Martin’s Life Celebrated
VIENNA -By tradition, the night before the start of the West Virginia Open is reserved for a dinner to honor the past champions.
Indeed, several of those who have captured titles in the previous 79 events gathered on Tuesday night at the Parkersburg Country Club, where the 80th annual event gets under way today.
But there was something different about this dinner.
In addition to honoring the past champions, golfers from around the state gathered to celebrate the life of long-time PCC professional Larry Martin, who passed away last year.
Martin is regarded as the founder of the state’s youth golf program, as 29 years ago he started the 7-11 Tour which boasted 54 players in its initial year. Today, the Callaway Junior Tour has more than 400 players across the Mountain State.
“Larry was motivated to provide those who wanted to play the game of golf the opportunity to play competitively without sacrificing the family fortunes,” said Philip A. Reale, whose two sons took advantage of what Martin offered.
Martin is perhaps the most-decorated golf professional in West Virginia history. He won the Tri State PGA Pro of the Year Award 10 times.
Martin was eulogized by PCC member Jim Hayhurst.
“Larry had a magical way of making you feel like you were his very best friend in the world when he actually had 100s of best friends,” Hayhurst said.
Martin built a reputation as being a workaholic.
“He approached his job as if he were the owner,” Hayhurst said. “He was totally involved in every detail. His fingerprints are all over the Parkersburg Country Club..”
Hayhurst said when Martin arrived at PCC, the club was operating at a deficit. Once Martin took over, he generated more than $5 million without incurring any debt.
With members of the Martin family looking on, officials unveiled a portrait of Martin. It not includes his dog Whiff but also appropriately features youth golfers in the background.
Martin immediately established a code of conduct for the youth who participated in his program as well as those who worked for him. He demanded respect, responsibility and made sure the words “please” and “thank you” were part of their everyday vocabulary.
Hayhurst described Martin as “the king of the one-liners.” Martin invariably would serve as the MC for tournaments at PCC and he was merciless in handing out the awards.

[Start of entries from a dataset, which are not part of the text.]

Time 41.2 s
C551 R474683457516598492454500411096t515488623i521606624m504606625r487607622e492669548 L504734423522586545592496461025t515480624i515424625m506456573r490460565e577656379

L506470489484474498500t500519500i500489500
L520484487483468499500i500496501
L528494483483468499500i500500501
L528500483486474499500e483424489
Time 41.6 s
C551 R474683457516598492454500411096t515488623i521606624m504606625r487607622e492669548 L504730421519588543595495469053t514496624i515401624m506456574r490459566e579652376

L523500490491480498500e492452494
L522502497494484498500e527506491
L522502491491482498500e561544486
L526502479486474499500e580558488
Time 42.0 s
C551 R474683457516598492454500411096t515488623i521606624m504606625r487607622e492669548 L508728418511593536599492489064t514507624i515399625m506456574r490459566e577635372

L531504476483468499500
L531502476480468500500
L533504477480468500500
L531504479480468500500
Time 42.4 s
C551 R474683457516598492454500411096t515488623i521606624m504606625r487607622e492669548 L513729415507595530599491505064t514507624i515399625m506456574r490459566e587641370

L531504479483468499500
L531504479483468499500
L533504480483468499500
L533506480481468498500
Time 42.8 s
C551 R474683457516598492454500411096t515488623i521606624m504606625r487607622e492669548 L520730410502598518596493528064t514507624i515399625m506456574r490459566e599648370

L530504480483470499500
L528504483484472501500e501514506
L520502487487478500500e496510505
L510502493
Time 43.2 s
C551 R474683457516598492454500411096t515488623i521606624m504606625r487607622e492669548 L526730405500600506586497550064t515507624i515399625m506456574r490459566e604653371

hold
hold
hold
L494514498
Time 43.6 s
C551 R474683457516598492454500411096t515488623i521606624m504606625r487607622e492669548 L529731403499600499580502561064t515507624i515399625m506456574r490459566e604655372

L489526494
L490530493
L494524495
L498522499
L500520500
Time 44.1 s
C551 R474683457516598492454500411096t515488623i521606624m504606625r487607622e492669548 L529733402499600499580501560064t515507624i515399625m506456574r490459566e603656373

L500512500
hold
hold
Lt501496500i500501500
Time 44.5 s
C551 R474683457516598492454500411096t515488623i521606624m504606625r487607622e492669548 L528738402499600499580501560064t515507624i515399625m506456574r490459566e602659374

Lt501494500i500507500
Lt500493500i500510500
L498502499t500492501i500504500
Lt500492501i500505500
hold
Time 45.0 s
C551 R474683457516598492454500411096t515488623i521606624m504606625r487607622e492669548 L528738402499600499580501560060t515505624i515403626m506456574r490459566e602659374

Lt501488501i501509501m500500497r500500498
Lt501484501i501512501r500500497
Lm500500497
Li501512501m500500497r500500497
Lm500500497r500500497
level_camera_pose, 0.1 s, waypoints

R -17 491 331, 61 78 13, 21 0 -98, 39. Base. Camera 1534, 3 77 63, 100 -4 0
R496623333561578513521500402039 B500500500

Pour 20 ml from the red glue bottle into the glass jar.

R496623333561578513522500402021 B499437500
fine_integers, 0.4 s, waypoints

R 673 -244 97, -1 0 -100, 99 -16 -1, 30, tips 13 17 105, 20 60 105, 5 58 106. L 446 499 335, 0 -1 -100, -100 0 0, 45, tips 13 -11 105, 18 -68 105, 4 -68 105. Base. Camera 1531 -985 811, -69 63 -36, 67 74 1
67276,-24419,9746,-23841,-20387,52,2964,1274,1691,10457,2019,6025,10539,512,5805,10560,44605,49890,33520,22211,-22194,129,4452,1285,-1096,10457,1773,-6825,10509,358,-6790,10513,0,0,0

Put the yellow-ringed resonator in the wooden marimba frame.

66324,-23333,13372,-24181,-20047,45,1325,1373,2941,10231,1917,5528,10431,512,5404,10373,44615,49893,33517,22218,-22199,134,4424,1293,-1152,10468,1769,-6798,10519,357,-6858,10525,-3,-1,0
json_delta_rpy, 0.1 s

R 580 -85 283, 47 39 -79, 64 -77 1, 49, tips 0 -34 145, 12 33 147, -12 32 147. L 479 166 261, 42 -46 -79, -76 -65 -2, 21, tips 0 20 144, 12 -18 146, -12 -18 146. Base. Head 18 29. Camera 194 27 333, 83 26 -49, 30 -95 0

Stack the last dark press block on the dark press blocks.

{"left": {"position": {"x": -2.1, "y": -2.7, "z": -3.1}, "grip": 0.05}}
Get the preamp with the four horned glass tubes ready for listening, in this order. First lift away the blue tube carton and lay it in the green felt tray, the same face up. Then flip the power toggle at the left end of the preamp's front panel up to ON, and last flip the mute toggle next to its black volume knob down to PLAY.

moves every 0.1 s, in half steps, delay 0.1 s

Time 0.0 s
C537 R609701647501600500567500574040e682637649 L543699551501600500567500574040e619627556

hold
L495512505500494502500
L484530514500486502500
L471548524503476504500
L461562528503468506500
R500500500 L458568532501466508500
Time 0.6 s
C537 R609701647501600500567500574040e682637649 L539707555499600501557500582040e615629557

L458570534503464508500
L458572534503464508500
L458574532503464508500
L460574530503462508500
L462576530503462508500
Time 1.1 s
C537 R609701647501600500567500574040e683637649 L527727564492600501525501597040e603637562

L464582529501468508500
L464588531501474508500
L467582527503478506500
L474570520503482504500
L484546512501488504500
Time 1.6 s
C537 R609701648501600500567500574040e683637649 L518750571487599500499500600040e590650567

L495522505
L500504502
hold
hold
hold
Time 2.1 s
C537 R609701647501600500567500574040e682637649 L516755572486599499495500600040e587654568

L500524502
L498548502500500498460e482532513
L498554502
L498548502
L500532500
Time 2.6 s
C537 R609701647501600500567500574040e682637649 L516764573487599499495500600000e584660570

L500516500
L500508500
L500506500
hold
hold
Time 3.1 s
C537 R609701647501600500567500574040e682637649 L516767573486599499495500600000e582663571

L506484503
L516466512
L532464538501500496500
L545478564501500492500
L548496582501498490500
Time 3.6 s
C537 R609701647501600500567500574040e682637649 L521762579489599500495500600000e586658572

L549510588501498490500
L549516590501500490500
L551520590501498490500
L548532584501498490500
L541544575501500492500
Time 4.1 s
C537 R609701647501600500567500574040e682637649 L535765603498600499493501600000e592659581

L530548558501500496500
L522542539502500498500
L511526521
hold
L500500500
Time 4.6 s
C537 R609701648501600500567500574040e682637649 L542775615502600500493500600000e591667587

In addition to the fitting tribute to Martin, other highlights of Tuesday’s dinner included a brief history of the West Virginia Open presented by Ken Tackett, executive director of the West Virginia Golf Association. Tackett noted that not only is the his the 80th West Virginia Open but it also is the 100th year of the WVGA.
He said this marks the fourth time Parkersburg has conducted the West Virginia Open as amateur Bill Campbell won here in 1950 and 1953 and Vienna’s Jim Fankhauser claimed the championship in 1983.
Tackett said the legendary Sam Snead participated in 20 West Virginia Opens, winning 17 times.
Past champions who attended Tuesday’s ceremony included Barry Fleming (1977), Matt Cooke (1981), Harold Payne (1986, ’87, ’88 and ’93), Scott Davis (1982. ’90, ’95 and ’98), Brad Westfall (1992, ’94, 2000, ’02 and and ’03), John Ross (1997, ’99) and David Bradshaw (2006, ’08, 09, ’10 and ’11).